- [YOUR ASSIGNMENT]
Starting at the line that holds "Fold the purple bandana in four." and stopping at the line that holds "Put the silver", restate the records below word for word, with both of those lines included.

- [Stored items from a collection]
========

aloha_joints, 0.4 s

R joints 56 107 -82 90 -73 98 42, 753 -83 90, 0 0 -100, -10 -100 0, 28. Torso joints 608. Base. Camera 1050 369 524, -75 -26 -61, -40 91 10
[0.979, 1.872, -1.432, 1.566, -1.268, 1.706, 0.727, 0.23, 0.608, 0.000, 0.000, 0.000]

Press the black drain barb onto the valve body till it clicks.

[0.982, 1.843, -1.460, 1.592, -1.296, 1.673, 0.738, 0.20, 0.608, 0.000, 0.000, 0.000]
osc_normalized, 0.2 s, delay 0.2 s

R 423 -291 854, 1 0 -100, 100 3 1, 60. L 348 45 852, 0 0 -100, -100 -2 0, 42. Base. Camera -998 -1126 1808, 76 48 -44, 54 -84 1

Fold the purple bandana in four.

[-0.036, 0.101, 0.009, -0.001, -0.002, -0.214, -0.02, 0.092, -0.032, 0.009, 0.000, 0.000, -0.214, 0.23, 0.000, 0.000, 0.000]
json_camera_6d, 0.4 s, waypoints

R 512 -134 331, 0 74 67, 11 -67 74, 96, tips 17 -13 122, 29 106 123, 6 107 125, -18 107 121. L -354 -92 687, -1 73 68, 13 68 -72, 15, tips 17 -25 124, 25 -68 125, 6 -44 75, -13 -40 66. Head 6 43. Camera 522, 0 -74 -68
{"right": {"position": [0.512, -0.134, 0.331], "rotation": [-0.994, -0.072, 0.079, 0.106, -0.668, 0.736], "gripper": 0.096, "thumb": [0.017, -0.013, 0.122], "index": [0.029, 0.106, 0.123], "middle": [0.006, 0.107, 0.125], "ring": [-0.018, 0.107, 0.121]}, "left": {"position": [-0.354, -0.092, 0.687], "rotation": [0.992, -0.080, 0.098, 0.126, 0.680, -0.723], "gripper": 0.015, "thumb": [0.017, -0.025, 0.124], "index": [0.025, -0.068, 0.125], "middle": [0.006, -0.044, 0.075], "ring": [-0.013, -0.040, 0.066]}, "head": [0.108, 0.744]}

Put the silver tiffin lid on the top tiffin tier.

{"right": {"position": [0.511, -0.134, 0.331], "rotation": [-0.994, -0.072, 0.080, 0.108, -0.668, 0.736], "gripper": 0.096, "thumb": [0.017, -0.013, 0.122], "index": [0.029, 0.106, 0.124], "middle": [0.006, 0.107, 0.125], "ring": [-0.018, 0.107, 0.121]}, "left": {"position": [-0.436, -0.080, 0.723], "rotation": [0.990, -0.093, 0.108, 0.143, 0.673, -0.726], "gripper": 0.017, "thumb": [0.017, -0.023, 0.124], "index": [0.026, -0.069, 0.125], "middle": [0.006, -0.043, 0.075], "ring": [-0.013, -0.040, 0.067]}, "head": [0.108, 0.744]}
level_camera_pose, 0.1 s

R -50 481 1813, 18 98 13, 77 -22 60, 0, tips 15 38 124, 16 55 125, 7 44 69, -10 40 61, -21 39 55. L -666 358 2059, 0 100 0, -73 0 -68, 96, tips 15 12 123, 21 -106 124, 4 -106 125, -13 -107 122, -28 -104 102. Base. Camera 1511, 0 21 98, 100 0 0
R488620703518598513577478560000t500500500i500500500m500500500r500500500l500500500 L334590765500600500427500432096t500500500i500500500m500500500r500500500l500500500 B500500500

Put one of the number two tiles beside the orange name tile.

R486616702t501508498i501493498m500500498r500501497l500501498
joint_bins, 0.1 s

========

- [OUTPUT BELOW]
Fold the purple bandana in four.

[-0.036, 0.101, 0.009, -0.001, -0.002, -0.214, -0.02, 0.092, -0.032, 0.009, 0.000, 0.000, -0.214, 0.23, 0.000, 0.000, 0.000]
json_camera_6d, 0.4 s, waypoints

R 512 -134 331, 0 74 67, 11 -67 74, 96, tips 17 -13 122, 29 106 123, 6 107 125, -18 107 121. L -354 -92 687, -1 73 68, 13 68 -72, 15, tips 17 -25 124, 25 -68 125, 6 -44 75, -13 -40 66. Head 6 43. Camera 522, 0 -74 -68
{"right": {"position": [0.512, -0.134, 0.331], "rotation": [-0.994, -0.072, 0.079, 0.106, -0.668, 0.736], "gripper": 0.096, "thumb": [0.017, -0.013, 0.122], "index": [0.029, 0.106, 0.123], "middle": [0.006, 0.107, 0.125], "ring": [-0.018, 0.107, 0.121]}, "left": {"position": [-0.354, -0.092, 0.687], "rotation": [0.992, -0.080, 0.098, 0.126, 0.680, -0.723], "gripper": 0.015, "thumb": [0.017, -0.025, 0.124], "index": [0.025, -0.068, 0.125], "middle": [0.006, -0.044, 0.075], "ring": [-0.013, -0.040, 0.066]}, "head": [0.108, 0.744]}

Put the silver tiffin lid on the top tiffin tier.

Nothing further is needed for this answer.